NDDs are associated with cellular dysfunctions of principal CNS cells including neurons, microglia, oligodendrocytes, and astrocytes. Neuronal damage includes dendritic and axonal loss, and reduced neurotrophin secretion. Microglial activation occurs during brain injury and resultant proinflammatory cytokines induce neuroinflammation along with microgliosis due to extravasation of peripheral monocytes. Oligodendrocyte dysfunctions include demyelination and oligodendropathy, i.e. death of oligodendrocytes. During injury, astrocytes contribute to excitotoxicity, and neuroinflammation by reduced glutamate uptake and increased release of proinflammatory cytokines, respectively. They likely undergo oxidative stress, mitochondrial dysfunction, calcium dysregulation, attenuated neurotrophin production and astrogliosis. Additionally, altered BBB permeability can increase neuroinflammation and contribute to disease.
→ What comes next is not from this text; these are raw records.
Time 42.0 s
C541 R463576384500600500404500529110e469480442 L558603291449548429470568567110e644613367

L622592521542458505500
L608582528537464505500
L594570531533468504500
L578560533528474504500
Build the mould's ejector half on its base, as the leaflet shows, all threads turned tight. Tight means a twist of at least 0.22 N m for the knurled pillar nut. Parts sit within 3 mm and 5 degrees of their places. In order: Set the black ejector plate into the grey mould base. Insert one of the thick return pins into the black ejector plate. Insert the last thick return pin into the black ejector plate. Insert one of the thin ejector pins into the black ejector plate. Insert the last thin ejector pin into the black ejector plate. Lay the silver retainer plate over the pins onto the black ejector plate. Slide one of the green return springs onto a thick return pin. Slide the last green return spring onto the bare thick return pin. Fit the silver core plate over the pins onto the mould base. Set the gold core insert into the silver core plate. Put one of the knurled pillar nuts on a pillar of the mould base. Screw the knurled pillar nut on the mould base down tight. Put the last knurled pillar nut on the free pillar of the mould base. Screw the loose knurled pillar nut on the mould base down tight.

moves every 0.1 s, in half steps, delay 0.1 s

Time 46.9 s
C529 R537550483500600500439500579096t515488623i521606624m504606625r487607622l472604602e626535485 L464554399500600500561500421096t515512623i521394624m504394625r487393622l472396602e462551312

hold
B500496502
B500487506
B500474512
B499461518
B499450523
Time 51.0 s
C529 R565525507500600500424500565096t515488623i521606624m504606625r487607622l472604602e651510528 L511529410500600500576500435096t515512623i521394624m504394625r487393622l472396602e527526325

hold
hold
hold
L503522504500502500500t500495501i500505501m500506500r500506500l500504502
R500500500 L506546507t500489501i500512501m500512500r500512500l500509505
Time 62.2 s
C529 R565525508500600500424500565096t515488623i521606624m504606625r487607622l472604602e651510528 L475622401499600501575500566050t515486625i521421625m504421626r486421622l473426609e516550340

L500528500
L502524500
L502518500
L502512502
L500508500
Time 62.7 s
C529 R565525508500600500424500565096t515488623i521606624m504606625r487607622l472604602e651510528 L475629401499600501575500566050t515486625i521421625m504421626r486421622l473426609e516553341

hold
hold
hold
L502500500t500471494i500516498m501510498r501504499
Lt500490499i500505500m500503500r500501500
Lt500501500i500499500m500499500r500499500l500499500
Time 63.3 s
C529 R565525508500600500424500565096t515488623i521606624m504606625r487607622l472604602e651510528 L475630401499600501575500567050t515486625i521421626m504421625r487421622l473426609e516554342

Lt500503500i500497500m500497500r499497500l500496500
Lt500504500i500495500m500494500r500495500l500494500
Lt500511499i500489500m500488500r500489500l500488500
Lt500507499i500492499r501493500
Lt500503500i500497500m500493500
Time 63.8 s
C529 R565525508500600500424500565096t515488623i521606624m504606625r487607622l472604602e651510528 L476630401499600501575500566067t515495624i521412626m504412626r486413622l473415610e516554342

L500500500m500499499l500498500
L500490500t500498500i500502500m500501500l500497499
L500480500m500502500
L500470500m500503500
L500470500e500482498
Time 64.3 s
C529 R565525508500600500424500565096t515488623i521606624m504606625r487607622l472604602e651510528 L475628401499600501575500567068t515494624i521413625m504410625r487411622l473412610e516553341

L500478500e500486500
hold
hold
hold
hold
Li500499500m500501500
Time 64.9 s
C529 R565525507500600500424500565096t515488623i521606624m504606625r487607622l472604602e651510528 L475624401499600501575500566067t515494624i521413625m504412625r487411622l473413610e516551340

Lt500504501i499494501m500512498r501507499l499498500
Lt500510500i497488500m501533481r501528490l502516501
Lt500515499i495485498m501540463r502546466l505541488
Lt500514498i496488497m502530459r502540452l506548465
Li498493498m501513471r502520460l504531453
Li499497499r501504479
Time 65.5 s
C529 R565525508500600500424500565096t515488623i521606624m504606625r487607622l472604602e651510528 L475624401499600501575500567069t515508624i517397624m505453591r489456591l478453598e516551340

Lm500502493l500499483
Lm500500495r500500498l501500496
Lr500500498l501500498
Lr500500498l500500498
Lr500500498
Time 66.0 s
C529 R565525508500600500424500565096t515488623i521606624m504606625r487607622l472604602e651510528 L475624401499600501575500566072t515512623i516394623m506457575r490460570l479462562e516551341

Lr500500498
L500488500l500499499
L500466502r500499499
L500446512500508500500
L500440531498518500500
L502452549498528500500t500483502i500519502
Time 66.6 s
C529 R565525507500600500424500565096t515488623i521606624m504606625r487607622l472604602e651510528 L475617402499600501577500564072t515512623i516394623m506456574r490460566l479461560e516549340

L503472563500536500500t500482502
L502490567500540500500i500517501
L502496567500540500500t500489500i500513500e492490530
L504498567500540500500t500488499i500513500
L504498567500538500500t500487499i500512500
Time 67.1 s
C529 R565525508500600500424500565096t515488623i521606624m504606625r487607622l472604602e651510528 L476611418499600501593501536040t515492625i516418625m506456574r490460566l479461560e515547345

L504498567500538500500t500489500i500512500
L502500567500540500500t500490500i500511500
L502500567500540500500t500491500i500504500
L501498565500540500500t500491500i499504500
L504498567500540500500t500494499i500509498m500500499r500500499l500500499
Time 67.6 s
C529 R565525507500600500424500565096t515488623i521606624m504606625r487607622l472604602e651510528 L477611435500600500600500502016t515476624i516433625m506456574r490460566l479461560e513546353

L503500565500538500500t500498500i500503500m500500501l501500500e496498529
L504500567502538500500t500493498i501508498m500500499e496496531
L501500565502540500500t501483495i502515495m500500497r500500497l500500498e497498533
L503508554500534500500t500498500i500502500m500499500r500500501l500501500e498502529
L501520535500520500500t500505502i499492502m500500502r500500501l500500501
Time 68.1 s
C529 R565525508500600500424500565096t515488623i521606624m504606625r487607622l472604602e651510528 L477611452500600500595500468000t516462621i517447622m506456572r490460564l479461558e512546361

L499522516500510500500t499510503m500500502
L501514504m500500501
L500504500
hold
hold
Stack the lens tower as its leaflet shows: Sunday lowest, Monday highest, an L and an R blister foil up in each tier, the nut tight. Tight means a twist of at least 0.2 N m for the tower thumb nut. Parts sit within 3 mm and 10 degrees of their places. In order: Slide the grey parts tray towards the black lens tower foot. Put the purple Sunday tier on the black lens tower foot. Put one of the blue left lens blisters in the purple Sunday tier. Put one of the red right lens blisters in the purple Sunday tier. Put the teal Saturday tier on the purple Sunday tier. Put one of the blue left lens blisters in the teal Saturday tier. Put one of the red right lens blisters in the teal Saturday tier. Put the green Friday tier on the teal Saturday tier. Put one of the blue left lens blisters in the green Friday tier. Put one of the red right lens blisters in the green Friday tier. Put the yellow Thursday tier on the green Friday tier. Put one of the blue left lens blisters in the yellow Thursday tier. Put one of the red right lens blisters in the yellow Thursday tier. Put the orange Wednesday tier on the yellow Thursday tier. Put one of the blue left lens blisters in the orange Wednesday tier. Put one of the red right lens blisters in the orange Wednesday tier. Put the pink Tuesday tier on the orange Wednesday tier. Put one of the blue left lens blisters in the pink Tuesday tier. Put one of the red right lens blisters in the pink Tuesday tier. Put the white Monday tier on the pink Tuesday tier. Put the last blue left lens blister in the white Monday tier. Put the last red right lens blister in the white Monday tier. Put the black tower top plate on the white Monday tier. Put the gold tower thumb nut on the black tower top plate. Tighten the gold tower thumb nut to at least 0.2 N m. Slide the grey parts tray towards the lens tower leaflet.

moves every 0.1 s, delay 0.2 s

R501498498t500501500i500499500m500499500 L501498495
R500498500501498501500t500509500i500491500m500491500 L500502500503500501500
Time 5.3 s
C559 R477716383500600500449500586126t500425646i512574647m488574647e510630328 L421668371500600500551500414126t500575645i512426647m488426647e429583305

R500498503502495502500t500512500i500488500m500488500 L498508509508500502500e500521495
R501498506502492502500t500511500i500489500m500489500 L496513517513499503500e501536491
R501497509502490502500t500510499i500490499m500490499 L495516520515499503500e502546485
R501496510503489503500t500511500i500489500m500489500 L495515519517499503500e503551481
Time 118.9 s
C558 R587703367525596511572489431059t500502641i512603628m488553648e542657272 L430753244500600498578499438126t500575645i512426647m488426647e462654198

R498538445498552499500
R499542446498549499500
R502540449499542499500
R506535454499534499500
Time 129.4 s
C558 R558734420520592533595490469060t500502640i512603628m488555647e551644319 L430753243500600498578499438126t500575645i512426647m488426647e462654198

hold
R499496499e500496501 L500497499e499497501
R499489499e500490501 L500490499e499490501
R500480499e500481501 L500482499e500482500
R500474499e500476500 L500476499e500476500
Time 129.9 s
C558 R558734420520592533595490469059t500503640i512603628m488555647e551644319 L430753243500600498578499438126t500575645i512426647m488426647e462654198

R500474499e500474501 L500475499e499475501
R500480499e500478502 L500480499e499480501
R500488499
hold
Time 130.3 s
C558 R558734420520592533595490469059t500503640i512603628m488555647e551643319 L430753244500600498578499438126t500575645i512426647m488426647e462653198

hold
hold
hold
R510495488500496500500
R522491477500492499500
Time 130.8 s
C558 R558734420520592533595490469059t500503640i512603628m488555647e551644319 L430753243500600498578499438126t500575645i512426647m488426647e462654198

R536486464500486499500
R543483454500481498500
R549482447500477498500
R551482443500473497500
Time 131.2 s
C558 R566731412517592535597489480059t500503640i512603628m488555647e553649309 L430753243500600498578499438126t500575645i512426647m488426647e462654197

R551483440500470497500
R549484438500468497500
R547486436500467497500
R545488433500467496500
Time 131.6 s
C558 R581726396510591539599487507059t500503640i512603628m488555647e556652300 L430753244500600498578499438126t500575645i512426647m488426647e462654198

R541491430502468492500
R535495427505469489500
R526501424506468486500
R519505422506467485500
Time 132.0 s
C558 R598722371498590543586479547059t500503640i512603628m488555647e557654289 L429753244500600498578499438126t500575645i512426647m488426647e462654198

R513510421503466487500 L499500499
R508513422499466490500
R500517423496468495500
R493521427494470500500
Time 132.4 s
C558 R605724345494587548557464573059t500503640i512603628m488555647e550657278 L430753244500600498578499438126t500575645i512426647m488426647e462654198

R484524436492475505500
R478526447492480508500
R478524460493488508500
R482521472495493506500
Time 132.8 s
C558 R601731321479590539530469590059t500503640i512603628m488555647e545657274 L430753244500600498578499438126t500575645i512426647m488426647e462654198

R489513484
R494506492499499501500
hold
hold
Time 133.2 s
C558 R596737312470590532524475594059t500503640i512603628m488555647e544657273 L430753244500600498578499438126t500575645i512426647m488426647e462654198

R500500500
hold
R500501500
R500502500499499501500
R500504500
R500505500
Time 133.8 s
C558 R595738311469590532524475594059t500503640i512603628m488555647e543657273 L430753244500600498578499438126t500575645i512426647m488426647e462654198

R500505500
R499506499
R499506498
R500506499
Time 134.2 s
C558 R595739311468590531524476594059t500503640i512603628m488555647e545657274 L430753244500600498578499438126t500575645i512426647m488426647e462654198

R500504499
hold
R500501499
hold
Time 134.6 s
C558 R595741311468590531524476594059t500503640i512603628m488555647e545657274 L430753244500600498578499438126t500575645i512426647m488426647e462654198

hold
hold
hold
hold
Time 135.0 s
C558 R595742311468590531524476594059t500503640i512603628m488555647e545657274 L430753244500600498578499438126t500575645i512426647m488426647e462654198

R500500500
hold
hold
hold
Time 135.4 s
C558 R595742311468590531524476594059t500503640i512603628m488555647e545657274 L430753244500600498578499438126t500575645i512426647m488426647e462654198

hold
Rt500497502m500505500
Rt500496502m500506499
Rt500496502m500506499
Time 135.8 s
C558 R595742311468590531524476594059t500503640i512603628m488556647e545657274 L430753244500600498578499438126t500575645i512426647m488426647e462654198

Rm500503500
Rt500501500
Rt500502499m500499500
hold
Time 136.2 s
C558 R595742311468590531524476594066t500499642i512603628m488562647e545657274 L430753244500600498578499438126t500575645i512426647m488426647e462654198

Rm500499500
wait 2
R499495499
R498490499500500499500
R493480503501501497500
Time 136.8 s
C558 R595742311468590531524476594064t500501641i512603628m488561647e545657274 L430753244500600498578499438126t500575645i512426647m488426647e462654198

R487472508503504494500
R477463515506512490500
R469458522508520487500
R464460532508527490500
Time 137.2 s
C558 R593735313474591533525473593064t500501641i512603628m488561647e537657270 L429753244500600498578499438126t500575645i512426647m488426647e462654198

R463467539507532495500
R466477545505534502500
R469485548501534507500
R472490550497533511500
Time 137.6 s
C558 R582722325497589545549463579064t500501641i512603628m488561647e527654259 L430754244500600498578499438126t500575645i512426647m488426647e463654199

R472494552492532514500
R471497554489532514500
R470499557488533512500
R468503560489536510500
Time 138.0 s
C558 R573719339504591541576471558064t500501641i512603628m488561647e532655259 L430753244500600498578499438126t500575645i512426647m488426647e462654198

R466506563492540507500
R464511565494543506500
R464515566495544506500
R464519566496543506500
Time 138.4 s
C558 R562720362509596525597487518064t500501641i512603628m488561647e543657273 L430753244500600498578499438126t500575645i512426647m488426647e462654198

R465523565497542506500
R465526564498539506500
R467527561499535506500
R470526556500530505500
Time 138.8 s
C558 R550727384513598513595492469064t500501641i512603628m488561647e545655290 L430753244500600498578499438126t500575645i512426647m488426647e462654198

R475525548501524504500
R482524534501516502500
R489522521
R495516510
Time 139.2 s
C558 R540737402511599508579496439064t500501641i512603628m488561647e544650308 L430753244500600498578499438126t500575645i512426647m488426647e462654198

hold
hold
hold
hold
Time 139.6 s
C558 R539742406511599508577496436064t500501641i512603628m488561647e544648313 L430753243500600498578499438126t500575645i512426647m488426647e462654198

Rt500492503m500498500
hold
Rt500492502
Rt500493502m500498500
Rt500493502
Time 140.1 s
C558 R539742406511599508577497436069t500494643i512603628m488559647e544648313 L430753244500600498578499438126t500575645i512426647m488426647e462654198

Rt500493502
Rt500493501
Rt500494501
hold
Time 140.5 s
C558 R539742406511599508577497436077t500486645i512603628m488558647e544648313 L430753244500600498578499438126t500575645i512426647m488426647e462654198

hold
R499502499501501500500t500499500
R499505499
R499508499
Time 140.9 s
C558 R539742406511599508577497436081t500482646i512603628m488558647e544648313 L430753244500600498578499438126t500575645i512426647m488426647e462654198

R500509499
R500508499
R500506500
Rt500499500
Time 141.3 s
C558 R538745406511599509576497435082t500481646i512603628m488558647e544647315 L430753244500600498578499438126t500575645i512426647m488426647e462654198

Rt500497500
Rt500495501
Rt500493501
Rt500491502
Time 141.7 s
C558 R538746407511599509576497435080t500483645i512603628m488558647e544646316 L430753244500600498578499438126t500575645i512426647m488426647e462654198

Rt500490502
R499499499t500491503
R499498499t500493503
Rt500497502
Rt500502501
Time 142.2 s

These mechanisms precede or succeed neurodegeneration and overlap in diseases such as Alzheimer’s disease (AD) [A1(Uylings and De Brabander, 2002), A2 (Wake et al., 2013), A3 (Wyss-Coray and Rogers, 2012), A4 (Alberdi et al., 2013), A5 (Fuller et al., 2009), A6 (Allen and Barres, 2009)], Amyotrophic lateral sclerosis (ALS) [B1 (Evans et al., 2013), B2 (Manfredi and Xu, 2005), B3 (Grosskreutz et al., 2010)], HIV-associated neurocognitive disorders (HAND) [C1 (Lu et al., 2011), C2 (Cisneros and Ghorpade, 2012), C3 (Persidsky et al., 2000), C4 (Steiner et al., 2006), C5 (Vartak-Sharma et al., 2014)], Huntington’s disease (HD) [D1 (Wang et al., 2013), D2 (Giralt et al., 2010), D3 (Fan and Raymond, 2007)], Multiple Sclerosis (MS) [E1 (Franklin and Kotter, 2008), E2 (Popescu and Lucchinetti, 2012)], Parkinson’s disease (PD) [F1 (Van Spronsen and Hoogenraad, 2010), F2 (Hu et al., 2008), F3 (Zinger et al., 2011), F4 (Niranjan, 2014), F5 (Drinkut et al., 2012), F6 (Ambrosi et al., 2014)], and stroke [G1 (Ceulemans et al., 2010), G2 (Xia et al., 2004), G3 (Lai et al., 2014)].